Harold and George Destroy the World
Infantilization of Politics and Power
- Many tie the essay’s “everyone is twelve” frame to current politics, especially US leadership and global authoritarian-populist trends.
- Observations of toddlers fighting over toys are compared to resource conflicts between states.
- Several argue there are “no grownups” in charge; others note some adults do try to layer restraint over childish impulses.
- Some see recent US behavior (Dept. of War branding, war rhetoric) as “Nero/Caligula” decline; others caution that civilizations have always had ups and downs.
Narcissism and Adult Psychology
- Commenters describe people who cannot admit being wrong, linking this to narcissistic personality patterns rooted in shame and rigid thinking.
- There is discussion of “overt,” “covert,” “malignant,” and “communal” narcissism, and how such traits become dangerous when paired with power and digital amplification.
- Some express compassion for narcissists as “broken,” while still seeing them as unfit for authority.
Media, Movies, and Cultural “Dumbing Down”

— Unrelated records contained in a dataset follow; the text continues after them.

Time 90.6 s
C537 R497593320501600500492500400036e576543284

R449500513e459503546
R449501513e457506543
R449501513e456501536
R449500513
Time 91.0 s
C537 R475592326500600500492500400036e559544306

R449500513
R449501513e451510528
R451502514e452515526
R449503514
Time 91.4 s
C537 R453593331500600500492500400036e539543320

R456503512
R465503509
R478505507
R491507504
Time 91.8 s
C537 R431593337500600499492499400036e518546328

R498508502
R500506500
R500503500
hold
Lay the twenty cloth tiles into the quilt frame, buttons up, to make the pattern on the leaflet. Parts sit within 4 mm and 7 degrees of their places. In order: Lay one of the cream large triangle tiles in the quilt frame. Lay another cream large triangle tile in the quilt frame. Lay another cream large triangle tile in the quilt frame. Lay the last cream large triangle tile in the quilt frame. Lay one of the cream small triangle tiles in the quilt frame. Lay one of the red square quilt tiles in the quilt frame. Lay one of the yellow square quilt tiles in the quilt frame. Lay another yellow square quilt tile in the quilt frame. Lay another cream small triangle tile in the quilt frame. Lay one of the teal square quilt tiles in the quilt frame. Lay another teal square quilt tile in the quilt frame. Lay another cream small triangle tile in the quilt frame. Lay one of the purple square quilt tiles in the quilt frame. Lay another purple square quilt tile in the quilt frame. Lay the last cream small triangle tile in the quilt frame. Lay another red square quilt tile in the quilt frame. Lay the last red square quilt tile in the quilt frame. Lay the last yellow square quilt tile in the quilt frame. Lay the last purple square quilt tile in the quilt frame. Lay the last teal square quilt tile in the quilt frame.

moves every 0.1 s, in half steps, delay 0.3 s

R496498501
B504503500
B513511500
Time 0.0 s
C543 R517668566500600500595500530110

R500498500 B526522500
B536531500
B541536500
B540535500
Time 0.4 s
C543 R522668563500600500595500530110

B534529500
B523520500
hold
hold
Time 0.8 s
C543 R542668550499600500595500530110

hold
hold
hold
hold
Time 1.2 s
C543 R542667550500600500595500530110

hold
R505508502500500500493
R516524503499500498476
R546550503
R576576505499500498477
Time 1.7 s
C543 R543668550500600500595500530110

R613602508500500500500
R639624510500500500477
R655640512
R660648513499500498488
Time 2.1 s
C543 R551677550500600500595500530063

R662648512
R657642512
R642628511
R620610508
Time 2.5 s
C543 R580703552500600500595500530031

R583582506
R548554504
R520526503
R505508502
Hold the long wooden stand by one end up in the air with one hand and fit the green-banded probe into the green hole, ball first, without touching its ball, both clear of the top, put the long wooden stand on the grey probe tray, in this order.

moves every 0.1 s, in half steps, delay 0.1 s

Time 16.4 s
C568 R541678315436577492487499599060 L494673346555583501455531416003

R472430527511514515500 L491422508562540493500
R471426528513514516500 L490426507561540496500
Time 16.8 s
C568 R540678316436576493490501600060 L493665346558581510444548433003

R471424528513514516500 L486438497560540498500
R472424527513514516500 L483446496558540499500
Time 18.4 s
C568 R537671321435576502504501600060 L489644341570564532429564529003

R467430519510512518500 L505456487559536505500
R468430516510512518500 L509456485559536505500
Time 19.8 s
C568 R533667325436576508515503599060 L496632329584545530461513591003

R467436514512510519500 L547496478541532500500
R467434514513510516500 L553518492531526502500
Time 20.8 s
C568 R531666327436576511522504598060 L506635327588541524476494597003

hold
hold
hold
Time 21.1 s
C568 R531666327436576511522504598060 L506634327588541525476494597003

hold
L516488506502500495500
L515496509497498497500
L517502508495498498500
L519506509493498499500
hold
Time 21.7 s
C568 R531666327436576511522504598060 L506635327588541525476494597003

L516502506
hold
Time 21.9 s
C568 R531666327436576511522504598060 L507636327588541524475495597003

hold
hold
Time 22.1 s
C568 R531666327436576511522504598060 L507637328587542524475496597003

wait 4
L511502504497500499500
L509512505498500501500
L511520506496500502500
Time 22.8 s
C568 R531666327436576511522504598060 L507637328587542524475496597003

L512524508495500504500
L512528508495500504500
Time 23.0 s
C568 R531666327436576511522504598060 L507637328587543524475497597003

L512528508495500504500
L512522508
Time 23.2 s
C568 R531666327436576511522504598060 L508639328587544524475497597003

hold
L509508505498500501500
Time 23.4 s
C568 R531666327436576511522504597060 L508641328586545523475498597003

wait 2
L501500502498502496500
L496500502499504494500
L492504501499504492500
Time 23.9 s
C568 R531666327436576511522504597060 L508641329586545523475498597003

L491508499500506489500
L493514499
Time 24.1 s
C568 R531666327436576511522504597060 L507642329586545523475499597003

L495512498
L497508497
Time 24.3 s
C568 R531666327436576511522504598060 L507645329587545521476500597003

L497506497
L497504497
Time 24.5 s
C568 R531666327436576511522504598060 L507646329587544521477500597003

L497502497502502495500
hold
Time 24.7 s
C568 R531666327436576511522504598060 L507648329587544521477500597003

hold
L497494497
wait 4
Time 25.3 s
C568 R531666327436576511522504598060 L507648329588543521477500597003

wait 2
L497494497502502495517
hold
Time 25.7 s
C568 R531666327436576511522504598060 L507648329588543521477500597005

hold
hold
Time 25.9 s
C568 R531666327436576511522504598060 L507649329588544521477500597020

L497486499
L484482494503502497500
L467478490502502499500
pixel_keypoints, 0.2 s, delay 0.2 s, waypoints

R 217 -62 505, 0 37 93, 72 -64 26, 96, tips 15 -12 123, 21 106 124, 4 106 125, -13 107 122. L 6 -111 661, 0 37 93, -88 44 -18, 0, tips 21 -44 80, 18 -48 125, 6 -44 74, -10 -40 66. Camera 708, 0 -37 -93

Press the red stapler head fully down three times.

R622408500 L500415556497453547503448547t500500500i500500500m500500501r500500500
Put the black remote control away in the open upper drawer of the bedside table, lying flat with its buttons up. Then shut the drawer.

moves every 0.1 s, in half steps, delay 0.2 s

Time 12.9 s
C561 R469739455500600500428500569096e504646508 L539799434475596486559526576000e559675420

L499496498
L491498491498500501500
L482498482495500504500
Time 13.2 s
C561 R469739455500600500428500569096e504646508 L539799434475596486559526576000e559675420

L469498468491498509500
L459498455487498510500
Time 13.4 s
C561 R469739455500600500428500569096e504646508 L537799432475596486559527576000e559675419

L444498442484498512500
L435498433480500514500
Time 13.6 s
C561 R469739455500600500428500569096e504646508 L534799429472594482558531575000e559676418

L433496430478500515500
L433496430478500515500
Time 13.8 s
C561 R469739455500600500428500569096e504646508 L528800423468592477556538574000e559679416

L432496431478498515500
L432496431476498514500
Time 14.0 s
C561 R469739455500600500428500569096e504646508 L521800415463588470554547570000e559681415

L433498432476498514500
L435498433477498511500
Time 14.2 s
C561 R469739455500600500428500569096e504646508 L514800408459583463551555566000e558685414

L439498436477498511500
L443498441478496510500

- Multiple threads compare “childish” blockbusters to more complex films, debating whether modern media is shallower than pre-2015 work.
- Some argue current movies and popular music are over-processed, risk-averse, and focus-grouped, losing subtlety and “care.”
- Others counter that survivor bias makes old media seem better, and that excellent, thought-provoking work still exists but is harder to discover amid volume and fragmentation.
- Specific films are defended or dismissed as either genuinely thoughtful or merely stylish “slop”; there is no consensus.
Education, Intelligence, and Idiocracy
- The film “Idiocracy” is used to discuss perceived educational decline, reliance on technology as a “cognitive crutch,” and cultural devaluation of learning.
- A long subthread debates IQ: heritability, test bias, predictive power, and whether talking about “stupid people breeding too much” is eugenic or just descriptive. Views are sharply divided.
- Several argue modern education overemphasizes or underemphasizes memorization; some praise spaced repetition and factual recall as foundational to real critical thinking.
Department of War / Defense and Foreign Policy
- The renaming of the Department of Defense to “Department of War,” plus new coin imagery, is read by many as juvenile chest‑beating and branding rather than substantive policy change.
- Others say “War” is more honest given US history of interventions, while critics stress that post‑WWII “Defense” naming at least gestured toward ideals of restraint.
- There is disagreement over whether recent moves (e.g., war with Iran) mark the “beginning of the end” of US hegemony or are another regional conflict in a longer arc.